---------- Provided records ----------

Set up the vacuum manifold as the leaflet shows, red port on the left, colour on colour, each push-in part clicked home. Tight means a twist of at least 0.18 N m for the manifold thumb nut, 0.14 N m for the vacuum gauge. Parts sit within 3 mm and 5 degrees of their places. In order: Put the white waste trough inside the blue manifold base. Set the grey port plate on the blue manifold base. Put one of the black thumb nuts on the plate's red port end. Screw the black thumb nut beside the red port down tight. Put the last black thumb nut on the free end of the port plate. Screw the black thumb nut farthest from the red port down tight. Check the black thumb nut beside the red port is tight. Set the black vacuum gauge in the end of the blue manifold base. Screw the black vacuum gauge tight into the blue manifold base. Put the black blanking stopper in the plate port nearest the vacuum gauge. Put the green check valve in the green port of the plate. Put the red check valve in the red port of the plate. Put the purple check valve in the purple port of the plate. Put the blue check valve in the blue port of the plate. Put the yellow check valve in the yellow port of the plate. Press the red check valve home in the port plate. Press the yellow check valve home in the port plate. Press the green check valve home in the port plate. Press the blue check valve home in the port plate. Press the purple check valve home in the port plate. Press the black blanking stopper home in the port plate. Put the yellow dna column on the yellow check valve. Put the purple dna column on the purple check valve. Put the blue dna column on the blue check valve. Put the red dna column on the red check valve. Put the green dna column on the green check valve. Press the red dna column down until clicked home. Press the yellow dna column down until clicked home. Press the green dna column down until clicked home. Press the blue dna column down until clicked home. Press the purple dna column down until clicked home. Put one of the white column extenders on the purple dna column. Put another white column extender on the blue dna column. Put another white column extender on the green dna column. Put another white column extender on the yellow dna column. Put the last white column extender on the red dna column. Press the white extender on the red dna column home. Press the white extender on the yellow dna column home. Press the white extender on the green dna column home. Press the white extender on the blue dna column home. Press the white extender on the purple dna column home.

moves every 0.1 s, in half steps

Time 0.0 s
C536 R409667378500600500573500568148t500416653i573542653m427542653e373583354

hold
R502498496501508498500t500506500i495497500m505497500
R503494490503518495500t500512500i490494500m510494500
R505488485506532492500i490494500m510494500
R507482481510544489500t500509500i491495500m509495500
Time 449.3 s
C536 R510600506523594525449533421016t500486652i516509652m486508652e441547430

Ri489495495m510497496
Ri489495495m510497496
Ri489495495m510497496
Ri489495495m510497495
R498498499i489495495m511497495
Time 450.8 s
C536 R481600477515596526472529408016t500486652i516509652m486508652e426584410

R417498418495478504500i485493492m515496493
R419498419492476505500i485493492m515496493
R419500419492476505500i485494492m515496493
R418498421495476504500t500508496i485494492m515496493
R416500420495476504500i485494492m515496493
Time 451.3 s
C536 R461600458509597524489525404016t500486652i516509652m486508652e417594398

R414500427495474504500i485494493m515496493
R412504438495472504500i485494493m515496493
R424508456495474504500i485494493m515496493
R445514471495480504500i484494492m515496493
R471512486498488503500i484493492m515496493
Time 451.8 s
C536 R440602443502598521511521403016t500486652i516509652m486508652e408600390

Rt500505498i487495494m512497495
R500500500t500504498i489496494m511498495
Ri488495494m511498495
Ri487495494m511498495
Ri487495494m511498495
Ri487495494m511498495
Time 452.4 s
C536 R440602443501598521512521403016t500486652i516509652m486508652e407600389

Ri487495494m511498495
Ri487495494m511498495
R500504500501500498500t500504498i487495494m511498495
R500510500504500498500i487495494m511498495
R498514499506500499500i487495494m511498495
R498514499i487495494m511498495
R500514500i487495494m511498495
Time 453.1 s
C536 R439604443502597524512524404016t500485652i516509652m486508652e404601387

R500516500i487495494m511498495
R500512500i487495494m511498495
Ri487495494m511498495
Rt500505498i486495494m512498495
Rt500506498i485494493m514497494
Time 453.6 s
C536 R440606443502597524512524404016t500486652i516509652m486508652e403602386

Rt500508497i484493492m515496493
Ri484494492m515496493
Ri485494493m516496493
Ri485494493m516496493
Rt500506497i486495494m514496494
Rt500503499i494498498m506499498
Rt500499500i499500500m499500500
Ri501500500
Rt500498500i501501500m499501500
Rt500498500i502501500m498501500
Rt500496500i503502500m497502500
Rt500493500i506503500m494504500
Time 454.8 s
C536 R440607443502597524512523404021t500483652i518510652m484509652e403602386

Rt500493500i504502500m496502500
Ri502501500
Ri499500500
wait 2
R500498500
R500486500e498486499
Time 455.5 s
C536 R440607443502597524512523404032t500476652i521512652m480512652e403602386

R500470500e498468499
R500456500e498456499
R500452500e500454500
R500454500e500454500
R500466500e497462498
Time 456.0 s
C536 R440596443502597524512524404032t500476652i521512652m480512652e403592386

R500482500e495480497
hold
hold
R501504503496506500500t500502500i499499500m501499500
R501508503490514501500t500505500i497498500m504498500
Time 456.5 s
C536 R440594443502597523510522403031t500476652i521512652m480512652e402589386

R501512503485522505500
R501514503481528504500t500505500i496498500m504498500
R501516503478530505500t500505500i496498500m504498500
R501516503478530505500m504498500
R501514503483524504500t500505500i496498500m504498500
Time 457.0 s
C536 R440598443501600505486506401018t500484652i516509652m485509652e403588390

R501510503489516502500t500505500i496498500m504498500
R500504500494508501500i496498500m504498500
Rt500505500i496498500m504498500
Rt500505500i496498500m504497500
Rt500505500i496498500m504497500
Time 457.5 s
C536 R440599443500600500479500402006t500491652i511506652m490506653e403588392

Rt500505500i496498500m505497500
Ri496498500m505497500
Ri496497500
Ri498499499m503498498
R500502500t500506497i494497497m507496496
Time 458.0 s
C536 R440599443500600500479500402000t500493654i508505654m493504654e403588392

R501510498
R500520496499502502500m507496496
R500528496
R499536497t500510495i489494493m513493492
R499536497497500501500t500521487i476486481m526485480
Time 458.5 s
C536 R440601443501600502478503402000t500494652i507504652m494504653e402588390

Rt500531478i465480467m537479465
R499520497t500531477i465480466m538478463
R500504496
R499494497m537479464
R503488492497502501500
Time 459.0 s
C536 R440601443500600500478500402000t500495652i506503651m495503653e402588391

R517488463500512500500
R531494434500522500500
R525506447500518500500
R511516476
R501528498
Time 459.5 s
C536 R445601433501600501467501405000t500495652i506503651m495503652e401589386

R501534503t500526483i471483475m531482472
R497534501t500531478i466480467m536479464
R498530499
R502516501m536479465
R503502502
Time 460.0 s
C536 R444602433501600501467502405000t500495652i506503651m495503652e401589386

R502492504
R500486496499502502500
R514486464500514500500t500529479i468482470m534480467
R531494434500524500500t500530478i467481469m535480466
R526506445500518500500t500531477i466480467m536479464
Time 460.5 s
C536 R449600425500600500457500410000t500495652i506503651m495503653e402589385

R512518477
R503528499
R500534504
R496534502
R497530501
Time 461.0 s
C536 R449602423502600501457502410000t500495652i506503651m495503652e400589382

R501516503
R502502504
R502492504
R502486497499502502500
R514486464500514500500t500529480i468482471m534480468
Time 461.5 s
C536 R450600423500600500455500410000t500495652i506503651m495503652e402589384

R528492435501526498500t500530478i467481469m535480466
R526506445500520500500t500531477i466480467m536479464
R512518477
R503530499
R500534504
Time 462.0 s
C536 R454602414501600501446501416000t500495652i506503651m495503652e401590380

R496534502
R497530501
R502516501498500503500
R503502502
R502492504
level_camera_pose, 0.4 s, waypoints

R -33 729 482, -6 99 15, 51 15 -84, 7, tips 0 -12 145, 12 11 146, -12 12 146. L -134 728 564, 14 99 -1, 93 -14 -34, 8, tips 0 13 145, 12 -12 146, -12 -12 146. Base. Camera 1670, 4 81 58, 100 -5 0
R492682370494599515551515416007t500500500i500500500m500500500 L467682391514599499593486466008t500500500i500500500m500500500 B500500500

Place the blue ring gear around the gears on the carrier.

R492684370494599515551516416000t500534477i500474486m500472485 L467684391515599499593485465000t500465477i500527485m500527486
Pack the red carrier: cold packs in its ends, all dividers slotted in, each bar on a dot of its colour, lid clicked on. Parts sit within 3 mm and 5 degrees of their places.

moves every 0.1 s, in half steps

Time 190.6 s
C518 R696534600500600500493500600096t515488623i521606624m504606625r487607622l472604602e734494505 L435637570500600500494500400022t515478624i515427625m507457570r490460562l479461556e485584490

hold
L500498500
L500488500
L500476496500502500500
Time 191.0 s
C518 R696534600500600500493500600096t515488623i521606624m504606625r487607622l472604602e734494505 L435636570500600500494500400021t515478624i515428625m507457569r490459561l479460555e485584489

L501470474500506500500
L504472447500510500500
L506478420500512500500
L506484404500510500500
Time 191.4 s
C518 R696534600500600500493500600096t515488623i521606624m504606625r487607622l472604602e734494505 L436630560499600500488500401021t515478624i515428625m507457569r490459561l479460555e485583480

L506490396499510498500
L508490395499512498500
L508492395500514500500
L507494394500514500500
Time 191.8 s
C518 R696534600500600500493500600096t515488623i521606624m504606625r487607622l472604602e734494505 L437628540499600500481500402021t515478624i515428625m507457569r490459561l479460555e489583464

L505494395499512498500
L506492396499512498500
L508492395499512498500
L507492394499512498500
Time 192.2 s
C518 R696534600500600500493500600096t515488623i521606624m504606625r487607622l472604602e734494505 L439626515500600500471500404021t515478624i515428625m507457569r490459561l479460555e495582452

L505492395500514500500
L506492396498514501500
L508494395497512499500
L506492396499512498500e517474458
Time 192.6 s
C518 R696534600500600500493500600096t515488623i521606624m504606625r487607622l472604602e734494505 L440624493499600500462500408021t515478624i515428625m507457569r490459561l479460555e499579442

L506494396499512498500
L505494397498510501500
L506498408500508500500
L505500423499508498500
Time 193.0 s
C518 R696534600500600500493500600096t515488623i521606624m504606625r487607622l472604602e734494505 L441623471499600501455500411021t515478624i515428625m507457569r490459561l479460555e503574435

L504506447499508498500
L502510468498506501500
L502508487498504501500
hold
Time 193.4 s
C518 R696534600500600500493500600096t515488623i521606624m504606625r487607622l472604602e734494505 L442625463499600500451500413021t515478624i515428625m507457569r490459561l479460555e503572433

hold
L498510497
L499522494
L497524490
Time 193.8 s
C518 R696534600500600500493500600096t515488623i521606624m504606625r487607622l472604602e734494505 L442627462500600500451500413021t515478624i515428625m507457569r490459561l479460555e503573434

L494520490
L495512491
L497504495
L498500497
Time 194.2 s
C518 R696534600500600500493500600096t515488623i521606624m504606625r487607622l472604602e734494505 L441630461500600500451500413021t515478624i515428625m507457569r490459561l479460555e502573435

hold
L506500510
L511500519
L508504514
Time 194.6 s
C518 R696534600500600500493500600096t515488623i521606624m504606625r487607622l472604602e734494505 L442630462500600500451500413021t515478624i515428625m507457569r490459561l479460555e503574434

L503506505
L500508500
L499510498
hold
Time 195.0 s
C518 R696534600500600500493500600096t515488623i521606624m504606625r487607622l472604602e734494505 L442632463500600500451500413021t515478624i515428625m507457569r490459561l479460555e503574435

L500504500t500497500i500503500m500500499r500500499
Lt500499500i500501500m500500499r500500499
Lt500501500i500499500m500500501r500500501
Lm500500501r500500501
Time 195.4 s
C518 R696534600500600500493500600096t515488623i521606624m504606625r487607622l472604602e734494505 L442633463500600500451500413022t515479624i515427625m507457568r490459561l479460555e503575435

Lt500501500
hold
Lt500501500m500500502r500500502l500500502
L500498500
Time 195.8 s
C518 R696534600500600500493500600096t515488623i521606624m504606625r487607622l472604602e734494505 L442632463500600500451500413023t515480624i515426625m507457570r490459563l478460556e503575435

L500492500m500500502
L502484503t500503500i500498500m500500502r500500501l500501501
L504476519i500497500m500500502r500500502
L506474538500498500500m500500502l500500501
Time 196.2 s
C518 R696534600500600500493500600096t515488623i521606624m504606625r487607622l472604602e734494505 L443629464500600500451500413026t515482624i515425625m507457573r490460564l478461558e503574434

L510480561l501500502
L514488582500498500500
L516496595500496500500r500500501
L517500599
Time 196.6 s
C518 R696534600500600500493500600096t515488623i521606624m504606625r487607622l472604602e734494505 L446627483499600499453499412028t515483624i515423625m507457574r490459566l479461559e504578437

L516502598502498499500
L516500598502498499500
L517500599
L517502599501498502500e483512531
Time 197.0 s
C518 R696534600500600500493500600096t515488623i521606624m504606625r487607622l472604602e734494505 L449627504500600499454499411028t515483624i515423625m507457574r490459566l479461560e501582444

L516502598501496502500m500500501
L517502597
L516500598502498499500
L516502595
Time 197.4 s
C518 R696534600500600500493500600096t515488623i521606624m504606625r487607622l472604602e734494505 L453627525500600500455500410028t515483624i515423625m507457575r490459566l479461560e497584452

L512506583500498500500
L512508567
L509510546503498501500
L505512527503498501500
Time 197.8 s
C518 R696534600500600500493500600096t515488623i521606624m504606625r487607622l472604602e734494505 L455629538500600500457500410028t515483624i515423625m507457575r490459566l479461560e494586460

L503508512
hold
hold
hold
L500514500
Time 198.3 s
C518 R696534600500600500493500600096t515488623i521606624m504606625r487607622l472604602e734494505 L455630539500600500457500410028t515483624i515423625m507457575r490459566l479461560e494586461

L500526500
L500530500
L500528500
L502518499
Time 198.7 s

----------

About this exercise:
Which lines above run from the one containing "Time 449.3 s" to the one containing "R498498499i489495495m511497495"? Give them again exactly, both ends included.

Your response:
Time 449.3 s
C536 R510600506523594525449533421016t500486652i516509652m486508652e441547430

Ri489495495m510497496
Ri489495495m510497496
Ri489495495m510497496
Ri489495495m510497495
R498498499i489495495m511497495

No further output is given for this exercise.